OpenMathReasoning
A comprehensive corpus for advanced mathematical resolution, combining reasoning chains, generation selection, and integrated inference tools.
3.2M CoT solutions, 1.7M TIR solutions, 566K GenSelect, 193K statements alone; textual data structured in JSON
CC-BY 4.0
Description
OpenMathReasoning is a large-scale mathematical reasoning dataset designed to train language models to solve complex problems from AoPs forums. It includes more than 306,000 unique statements, with several million solutions generated using various strategies: thought chains (CoT), reasoning with integrated tools (TIR), and automatic selection of the best answers (GenSelect). The dataset is structured, validated and accompanied by rich metadata (generator model, success rate, etc.).
What is this dataset for?
- Train efficient mathematical reasoning models capable of solving Olympic-level problems
- Test various approaches: CoT, TIR, majority vote, etc.

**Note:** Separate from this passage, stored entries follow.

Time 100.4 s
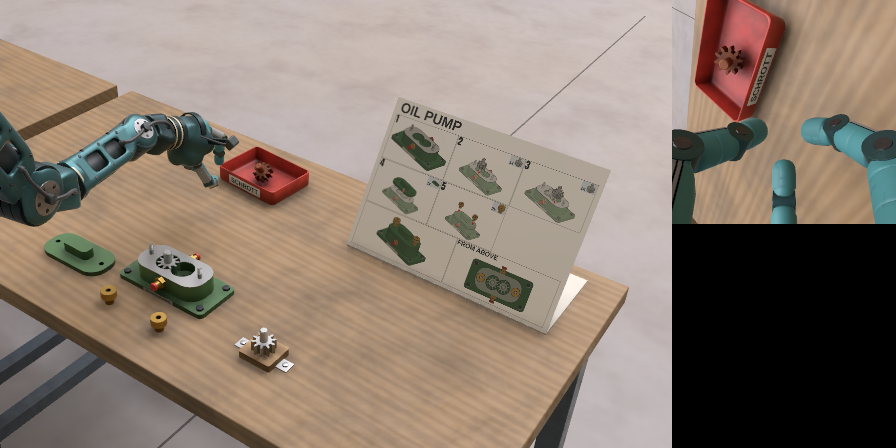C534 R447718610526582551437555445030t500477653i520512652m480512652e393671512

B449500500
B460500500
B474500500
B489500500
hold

- Optimize the training of LLMs specialized in STEM or educational applications
Can it be enriched or improved?
Yes, it is possible to add human annotations for the responses generated, to integrate other mathematical corpora (e.g. MATH, miniF2F), or to structure the problems by theme or level. The dataset can also be used as a basis for new benchmarks or for training models in other languages with adapted translation.
🔎 In summary
🧠 Recommended for
- Mathematical AI researchers
- LLM STEM developers
- Educational AI competitions
🔧 Compatible tools
- PyTorch
- Hugging Face
- DeepSpeed
- Transformers, VllM
💡 Tip
Filter problems by difficulty or success rate to better tailor the training to the ability of the model.

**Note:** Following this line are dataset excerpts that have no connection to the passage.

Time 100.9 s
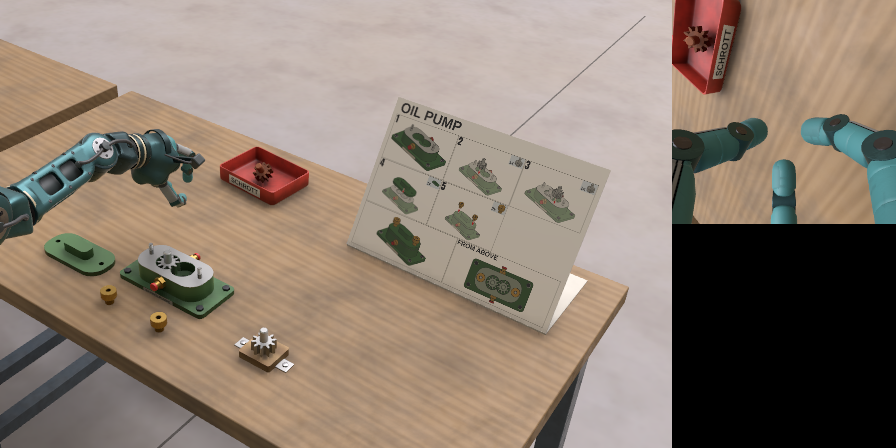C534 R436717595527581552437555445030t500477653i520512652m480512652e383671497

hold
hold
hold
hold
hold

Frequently Asked Questions
Does the dataset cover all types of math problems?
It covers a wide variety, but mostly from AOPs forums. The standard problems are adapted to competitions and advanced reasoning.
Can we filter the data according to the type of reasoning used?
Yes, each example indicates the mode of inference: CoT (chain of thought), TIR (with tools) or GenSelect (response selection).
Is it suitable for fine-tuning without high-end GPUs?
Better exploited with powerful resources, but some subsets can be used with quantization or LoRa.